British politician (born 1967)

Paul Singh Uppal (born 14 June 1967) is a Conservative Party politician from the United Kingdom.
He was the Member of Parliament for Wolverhampton South West from the 2010 general election to 2015. Uppal attempted to win the seat back at the 2017 general election

On 20 December 2017, the government announced that he was to be the first Small Business Commissioner.

==Early life==
Uppal was born in Birmingham, to Surjit Singh Uppal, a magistrate, and Balbir Kaur on 14 June 1967. His parents are Indian Sikhs from East Africa. He attended Harborne Hill Comprehensive School and then studied three A-levels in Politics, History and Sociology at Matthew Boulton College. He studied Politics and Sociology at the University of Warwick.

He married his wife Kashmir, a lawyer, on 17 November 1991 in Derby. They have three children together. He holds a season ticket for Wolverhampton Wanderers Football Club, and is a trustee of the second largest Gurudwara (Sikh Temple) in Wolverhampton.

==Political career==
Uppal was selected as Conservative Party candidate for Birmingham Yardley less than three months before the 2005 general election. The seat was traditionally a Conservative-Labour Party marginal, but became a three-way marginal at the 1992 general election and a Labour-Liberal Democrat marginal since the 1997 general election, with the Conservatives pushed into an increasingly distant third place. Uppal came third in 2005, winning 2,970 votes, with Liberal Democrat John Hemming replacing the retiring Labour MP Estelle Morris.

In February 2007, Uppal was selected as the Wolverhampton South West Conservative candidate in an open primary held at Molineux Stadium, in which all constituents were entitled to vote. The seat had once been a safe Conservative seat, held first by Enoch Powell from 1950 to 1974 and then by Nicholas Budgen, but became a Labour marginal, held by Jenny Jones in 1997. Rob Marris held it from 2001 onwards, though the Labour majorities gradually reduced at each election, Uppal won the seat from the incumbent Labour MP Rob Marris with 16,344 votes and a majority of 691.

In July 2010, he was elected Chairman of the All Party Urban Development Group. In October 2011, he voted against a referendum on the UK's membership of European Union. In September 2012, he was appointed PPS to David Willetts at the Department for Business, Innovation and Skills.

In the run up to the 2015 general election, both Uppal, his main opponent Marris, and even UKIP agreed that immigration was no longer a key issue in the seat which was once held by the controversial MP Enoch Powell.
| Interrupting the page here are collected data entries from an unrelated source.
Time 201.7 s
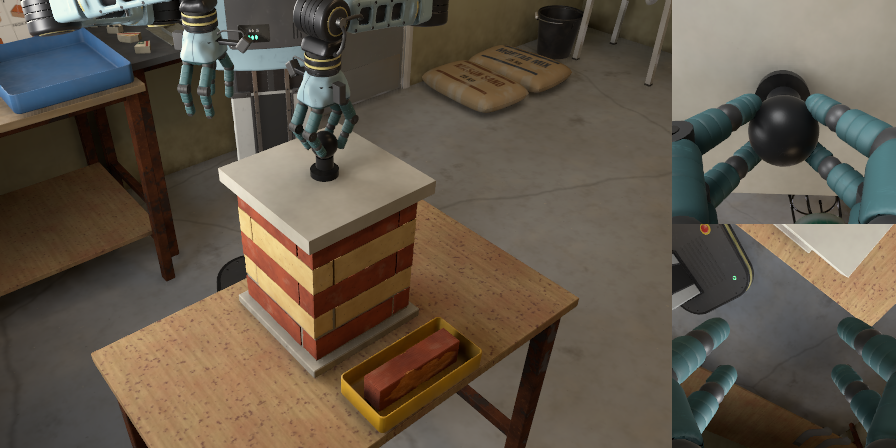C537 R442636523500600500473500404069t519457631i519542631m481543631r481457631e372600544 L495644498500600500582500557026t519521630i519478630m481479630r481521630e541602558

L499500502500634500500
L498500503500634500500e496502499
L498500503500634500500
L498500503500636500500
Uppal highlighted the improvement in community relations whilst Marris expressed concern about zero-hour contracts, foodbanks and workers earning less than a living wage.

Uppal was narrowly defeated at the 2015 general election, when Marris regained the seat with a majority of 801. Uppal stood as a candidate in the same seat at the 2017 snap general election and despite increasing his party's vote share by 3%, the Labour vote increased by 6.1%, and Uppal consequently lost by 2,185 votes.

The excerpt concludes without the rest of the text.